Números divulgados pela Abrata (Associação Brasileira de Familiares, Amigos e Portadores Afetivos) apontam a existência de cerca de 140 milhões de pessoas com transtorno bipolar no mundo. Outro dado preocupante indica que 50% dos portadores da doença tentam o suicídio ao menos uma vez na vida, sendo que 15% desses não sobrevivem. Médicos e organizações de saúde acreditam que esses números vão aumentar por causa da pandemia.
Nós, psiquiatras, falamos sobre uma quarta onda da pandemia. A primeira é a própria pandemia. A segunda é a superlotação dos sistemas de saúde. A terceira atingirá um monte de gente que tem doenças físicas e não está indo agora ao hospital se tratar. E a quarta será a pandemia de saúde mental, pois muitos hospitais psiquiátricos estão sendo fechados para se transformar em covidários, muitos psiquiatras mais experientes estão saindo da linha de frente, muita gente está parando de tomar remédio ou ficando em casa em situações de conflito doméstico" Táki Cordas, coordenador da assistência clínica de psiquiatria do HCFMUSP.
Como evitar essa quarta onda?
Em uma cartilha compartilhada logo no começo do isolamento com políticas para manter a saúde mental durante a crise da covid-19, a ONU (Organização das Nações Unidas) pediu mais atenção para crianças, mulheres, trabalhadores da linha de frente e a população suscetível ou portadora de transtornos psicológicos. Tedros Adhanom Ghebreyesus, diretor-geral da OMS, afirmou que a saúde mental é uma responsabilidade coletiva e que "uma falha em levar o bem-estar emocional das pessoas a sério levará a custos sociais e econômicos em longo prazo para a sociedade".
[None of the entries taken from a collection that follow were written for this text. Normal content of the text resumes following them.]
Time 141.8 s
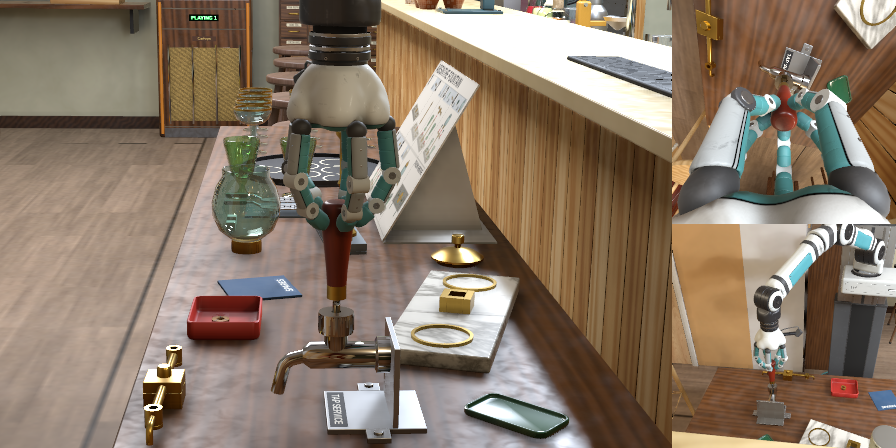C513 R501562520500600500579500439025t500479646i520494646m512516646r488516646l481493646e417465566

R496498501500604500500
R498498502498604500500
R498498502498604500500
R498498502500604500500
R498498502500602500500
A psicóloga Dora Sampaio Goés, do Instituto de Psiquiatria do Hospital das Clínicas, recomenda o aumento da frequência em consultas psicoterapêuticas, principalmente para os pacientes bipolares que conseguem perceber que estão entrando em crise. "Buscar outras atividades nesse momento também é importante. É uma boa ideia tentar ser mais solidário, entrar em causas de ajuda social, fazer esporte, cozinhar, participar de atividades lúdicas e desenvolver a espiritualidade."
O acompanhamento psiquiátrico também é essencial para que o bipolar leve uma vida "normal". Por isso, o médico Jair Mari alerta sobre os riscos de abandono do tratamento durante a pandemia. "Já observamos na emergência de psiquiatria do CAISM (Centro de Atenção Integrada à Saúde) que várias pessoas não conseguiram manter o tratamento e isso aumentou as crises. Bipolares têm mais dificuldade para criar uma rotina e a pandemia exige uma reorganização. Sabemos que eles tendem a ser mais inquietos, têm mais dificuldade com o tratamento, e isso pode levar até ao uso de drogas."
O CAISM é a principal emergência psiquiátrica da cidade de São Paulo. São 12 leitos no pronto-socorro para atender pacientes em crises maníacas. Lá, 75% dos casos são resolvidos em quatro ou cinco dias. "Tivemos que arranjar doações para proteger os profissionais. Como você faz para tratar um paciente que está com covid-19 e está em surto ou mania? É complicado. A secretaria de saúde do Estado não mandou dinheiro extra para proteger essas pessoas."
Foi também com o auxílio de doações que o centro conseguiu comprar tablets para que os pacientes internados pudessem se comunicar com os familiares, já que as visitas presenciais foram suspensas. "Atendemos em situação de diversidade e nossa batalha é para fazer um SUS digno", completa o médico.
Nesse período, surgiram denúncias da suspensão de serviços psicoterapêuticos nos CAPS (Centros de Atenção Psicossociais) durante a pandemia. O CAPS oferece atendimento gratuito psicológico e psiquiátrico à população e tem um papel importante na luta pela saúde mental do Brasil.
O Ministério da Saúde disse que os atendimentos foram mantidos dentro dos protocolos de segurança. Segundo dados do governo, foram registrados 2.783.150 procedimentos no Sistema de Informação Ambulatorial (SIA/SUS) entre os meses de março e maio desse ano (dados preliminares). Já em 2019, foram registrados, no mesmo período, 4.839.833 procedimentos.
Gabriella foi uma das pessoas que reclamou das alterações no atendimento do CAPS durante a pandemia. A médica que a atendia foi transferida de unidade e a profissional substituta chegou a receitar um novo tratamento sem sequer conhecer a paciente. Com tantas mudanças, a paulistana começou a se automedicar (o que não é indicado) para contornar o descontrole emocional.